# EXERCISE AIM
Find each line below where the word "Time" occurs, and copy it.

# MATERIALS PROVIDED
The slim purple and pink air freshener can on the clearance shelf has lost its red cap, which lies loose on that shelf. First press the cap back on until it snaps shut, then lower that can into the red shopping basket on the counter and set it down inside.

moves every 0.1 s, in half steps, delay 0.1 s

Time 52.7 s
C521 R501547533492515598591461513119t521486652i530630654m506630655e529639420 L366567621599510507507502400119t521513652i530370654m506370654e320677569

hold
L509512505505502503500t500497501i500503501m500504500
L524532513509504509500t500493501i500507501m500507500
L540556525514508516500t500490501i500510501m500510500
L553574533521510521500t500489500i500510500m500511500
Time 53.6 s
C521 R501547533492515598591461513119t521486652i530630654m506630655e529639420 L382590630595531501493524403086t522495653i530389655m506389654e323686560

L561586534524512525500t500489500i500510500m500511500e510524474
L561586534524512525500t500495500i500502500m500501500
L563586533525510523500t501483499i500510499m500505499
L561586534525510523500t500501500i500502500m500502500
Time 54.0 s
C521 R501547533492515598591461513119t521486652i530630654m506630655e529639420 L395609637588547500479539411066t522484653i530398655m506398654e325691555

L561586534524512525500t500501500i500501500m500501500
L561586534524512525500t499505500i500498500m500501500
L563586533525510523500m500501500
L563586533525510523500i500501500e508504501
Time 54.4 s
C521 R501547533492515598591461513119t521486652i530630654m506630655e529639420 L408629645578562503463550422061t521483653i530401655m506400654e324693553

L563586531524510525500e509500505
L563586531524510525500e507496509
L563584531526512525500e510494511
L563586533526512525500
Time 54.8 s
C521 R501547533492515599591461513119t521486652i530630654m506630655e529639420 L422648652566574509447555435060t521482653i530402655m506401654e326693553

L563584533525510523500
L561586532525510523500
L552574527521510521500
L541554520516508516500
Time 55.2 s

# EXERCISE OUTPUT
Time 52.7 s
Time 53.6 s
Time 54.0 s
Time 54.4 s
Time 54.8 s
Time 55.2 s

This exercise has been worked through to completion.